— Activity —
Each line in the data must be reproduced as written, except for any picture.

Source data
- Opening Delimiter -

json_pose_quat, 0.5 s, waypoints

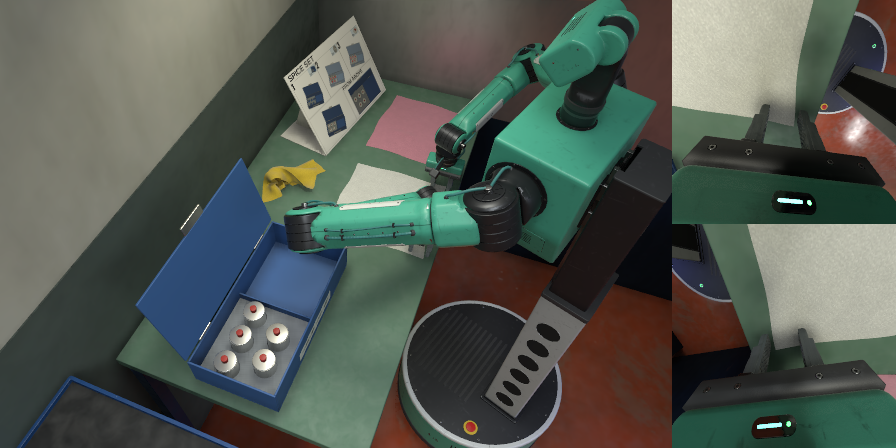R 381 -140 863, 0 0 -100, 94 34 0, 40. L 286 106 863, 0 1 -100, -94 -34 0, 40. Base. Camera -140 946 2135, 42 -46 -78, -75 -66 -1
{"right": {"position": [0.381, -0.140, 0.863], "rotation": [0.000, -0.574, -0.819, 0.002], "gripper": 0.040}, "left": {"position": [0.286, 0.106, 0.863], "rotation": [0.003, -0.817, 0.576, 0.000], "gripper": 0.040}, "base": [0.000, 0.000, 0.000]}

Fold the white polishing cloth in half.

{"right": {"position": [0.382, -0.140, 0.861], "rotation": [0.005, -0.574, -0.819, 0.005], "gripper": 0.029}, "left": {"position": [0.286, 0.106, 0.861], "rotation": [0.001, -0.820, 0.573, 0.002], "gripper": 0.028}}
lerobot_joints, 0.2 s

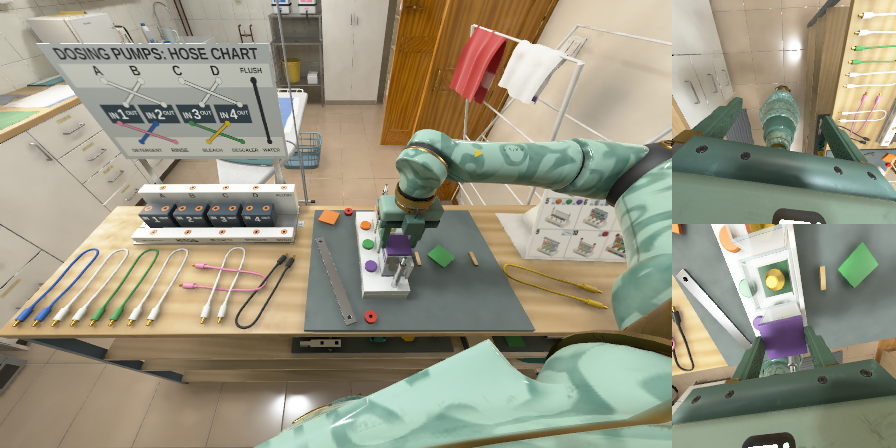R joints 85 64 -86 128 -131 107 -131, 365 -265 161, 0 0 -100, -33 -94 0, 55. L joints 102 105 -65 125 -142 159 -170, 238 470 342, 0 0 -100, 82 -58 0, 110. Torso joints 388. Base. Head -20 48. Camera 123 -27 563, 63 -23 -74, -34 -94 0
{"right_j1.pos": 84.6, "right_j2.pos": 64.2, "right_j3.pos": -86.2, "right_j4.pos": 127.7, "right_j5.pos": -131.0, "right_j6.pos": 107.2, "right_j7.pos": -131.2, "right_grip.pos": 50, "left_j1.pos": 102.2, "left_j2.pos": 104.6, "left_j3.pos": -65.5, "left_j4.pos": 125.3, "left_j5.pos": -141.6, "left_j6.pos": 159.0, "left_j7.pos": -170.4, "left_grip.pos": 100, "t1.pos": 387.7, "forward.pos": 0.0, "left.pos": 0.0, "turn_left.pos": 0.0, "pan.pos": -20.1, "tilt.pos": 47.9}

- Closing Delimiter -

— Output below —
json_pose_quat, 0.5 s, waypoints

R 381 -140 863, 0 0 -100, 94 34 0, 40. L 286 106 863, 0 1 -100, -94 -34 0, 40. Base. Camera -140 946 2135, 42 -46 -78, -75 -66 -1
{"right": {"position": [0.381, -0.140, 0.863], "rotation": [0.000, -0.574, -0.819, 0.002], "gripper": 0.040}, "left": {"position": [0.286, 0.106, 0.863], "rotation": [0.003, -0.817, 0.576, 0.000], "gripper": 0.040}, "base": [0.000, 0.000, 0.000]}

Fold the white polishing cloth in half.

{"right": {"position": [0.382, -0.140, 0.861], "rotation": [0.005, -0.574, -0.819, 0.005], "gripper": 0.029}, "left": {"position": [0.286, 0.106, 0.861], "rotation": [0.001, -0.820, 0.573, 0.002], "gripper": 0.028}}
lerobot_joints, 0.2 s

R joints 85 64 -86 128 -131 107 -131, 365 -265 161, 0 0 -100, -33 -94 0, 55. L joints 102 105 -65 125 -142 159 -170, 238 470 342, 0 0 -100, 82 -58 0, 110. Torso joints 388. Base. Head -20 48. Camera 123 -27 563, 63 -23 -74, -34 -94 0
{"right_j1.pos": 84.6, "right_j2.pos": 64.2, "right_j3.pos": -86.2, "right_j4.pos": 127.7, "right_j5.pos": -131.0, "right_j6.pos": 107.2, "right_j7.pos": -131.2, "right_grip.pos": 50, "left_j1.pos": 102.2, "left_j2.pos": 104.6, "left_j3.pos": -65.5, "left_j4.pos": 125.3, "left_j5.pos": -141.6, "left_j6.pos": 159.0, "left_j7.pos": -170.4, "left_grip.pos": 100, "t1.pos": 387.7, "forward.pos": 0.0, "left.pos": 0.0, "turn_left.pos": 0.0, "pan.pos": -20.1, "tilt.pos": 47.9}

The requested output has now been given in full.